Case ID: ill-app_314/html/0668-01.html
Source: Caselaw Access Project
Author: {"author": "Mr. Justice Kiley", "license": "Public Domain", "url": "https://static.case.law/"}
Date Created: 2024-08-24T03:29:51.129683

Emil Oettinger, Executor, Appellant, v. Helge Bernhard Karlsson et al., Appellees.
    Gen. No. 41,838.
    
      Heard in the third division of this court for the first district at the February term, 1941.
    Opinion filed May 27, 1942.
    Thomas C. Kennedy and William Gillespie, both of Chicago, for appellant; William Gillespie, of Chicago, of counsel.
    Ernest A. Eklund and Anderson & Anderson, all of Chicago, for appellee; John N. Thornburn, of Chicago, of counsel.
   Mr. Justice Kiley

delivered the opinion of the court.

Plaintiff has appealed from a decree, striking his complaint and dismissing his action to contest a will; and from orders denying his subsequent motions.
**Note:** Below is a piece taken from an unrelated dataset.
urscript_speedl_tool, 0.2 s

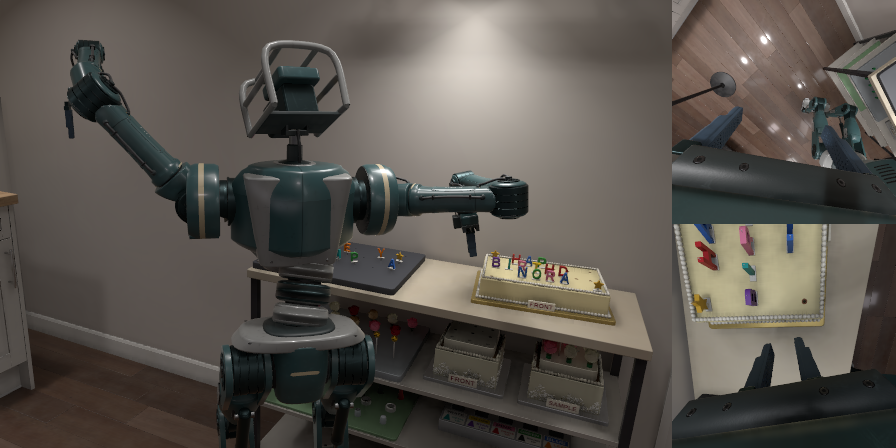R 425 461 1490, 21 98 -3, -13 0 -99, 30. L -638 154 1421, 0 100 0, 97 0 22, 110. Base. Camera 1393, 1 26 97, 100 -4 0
On December 30, 1938, a will of Charles Anderson, deceased, dated January 30,1935, was admitted to probate in the probate court of Cook county. Neither plaintiff nor his wife were named as beneficiaries in that will. An alleged will of Charles Anderson, same decedent, dated September 23, 1936, in which plaintiff’s wife was named sole beneficiary, was denied probate in the probate court on June 14, 1939. An appeal was taken to the circuit court of Cook county from the order of denial by plaintiff who was named executor in the latter document. That appeal was pending when plaintiff filed the instant proceeding in the superior court on December 28, 1939, to contest the will which had been admitted to probate.

One of the reasons alleged in defendant’s motion to dismiss in the trial court was that plaintiff was not entitled to bring the suit. If defendant’s contention is correct we need consider no other point.

Section 7, chapter 148, Ill. Rev. Stat., in force when the proceeding was filed, limits the right to contest a will to persons interested therein. A “person interested” means one who is affected detrimentally by being deprived in the will of a right he would otherwise have had in the absence of a will. Selden v. Illinois Trust & Savings Bank, 239 Ill. 67. At the time the will was admitted to probate, plaintiff was not an heir of the testator nor was he in anywise deprived by that will, therefore, he is not qualified to maintain this proceeding.

The decree of the superior court was properly entered and is, therefore, affirmed.

Decree affirmed.

Burke, P. J., and Hebel, J., concur.